Alexander in his diary, which I read in the archives many years later, had jotted down on 2 April 1946 that Jinnah did not define what he meant by Pakistan. Neither did M.A. Ispahani and the Raja of Mahmudabad, the two Muslim League stalwarts who met the Mission. Jinnah first showed interest in the second option, a central government with a parity of ministers but later re
fused to commit himself. As always, he wanted to see the cards the Congress held before playing his hand.

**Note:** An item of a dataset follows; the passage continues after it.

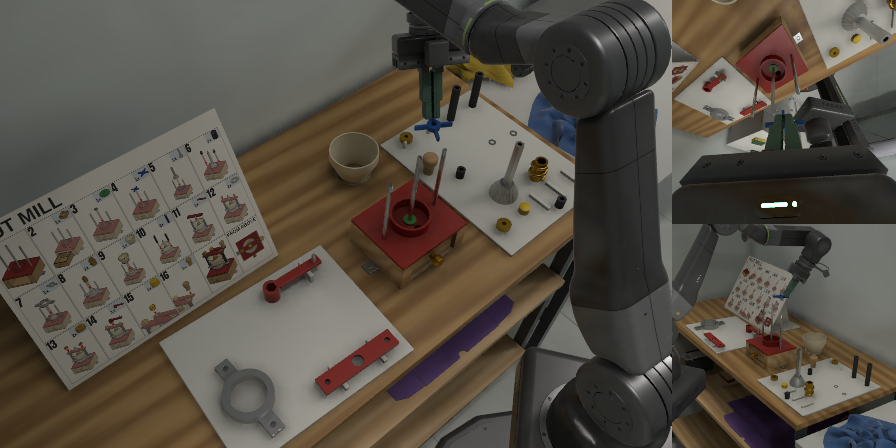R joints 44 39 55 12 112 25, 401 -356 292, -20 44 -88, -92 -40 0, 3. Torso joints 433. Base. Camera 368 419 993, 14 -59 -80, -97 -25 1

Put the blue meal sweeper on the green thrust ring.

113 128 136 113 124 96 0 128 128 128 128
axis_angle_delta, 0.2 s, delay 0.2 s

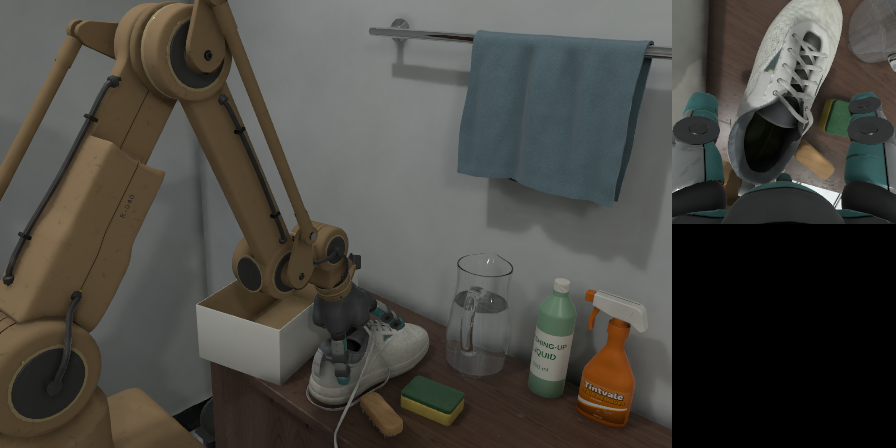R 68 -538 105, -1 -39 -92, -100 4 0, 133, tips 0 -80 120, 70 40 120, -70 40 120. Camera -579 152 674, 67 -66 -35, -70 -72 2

The representatives of the Sikhs, according to the Mission’s own records, ‘don’t know what they want but are worried and alarmed’. One leader, Giani Kartar Singh, felt that the Sikhs would be unsafe whether they were in Pakistan or in a united India. Master Tara Singh favoured a Sikh state, or an autonomous province which Sardar Baldev Singh, later defence minister of India, elucidated should include Ambala, Jalandhar, and Ludhiana divisions of Punjab.
The Mission wanted an all-India commission, drawing members from the Centre and the provincial assemblies, first to work on the constitutional guarantees for the minorities and then to consider whether India should be one or two countries. Jinnah and Nehru were consulted. Both rejected the scheme, which was then not made public at all.
The Mission members also picked up the thread with Gandhi who wanted an undivided India, and with Azad who saw in their efforts the last hope of keeping India united. Azad sincerely believed that Partition would divide and harm Muslims more than Hindus. C. Rajagopalachari, a top Congress leader from the south, wanted the issue of Pakistan to be referred to an international arbitration committee with the Soviet Union as a member.
Thus far, the Mission’s proposal had been a matter of conjecture. It was only known that the British had decided to leave, but the formula of their departure was made public only on 16 May. The Mission respected the wishes of both Gandhi and Azad to keep India united but tried to please Jinnah too by giving him ‘the Muslim zones’.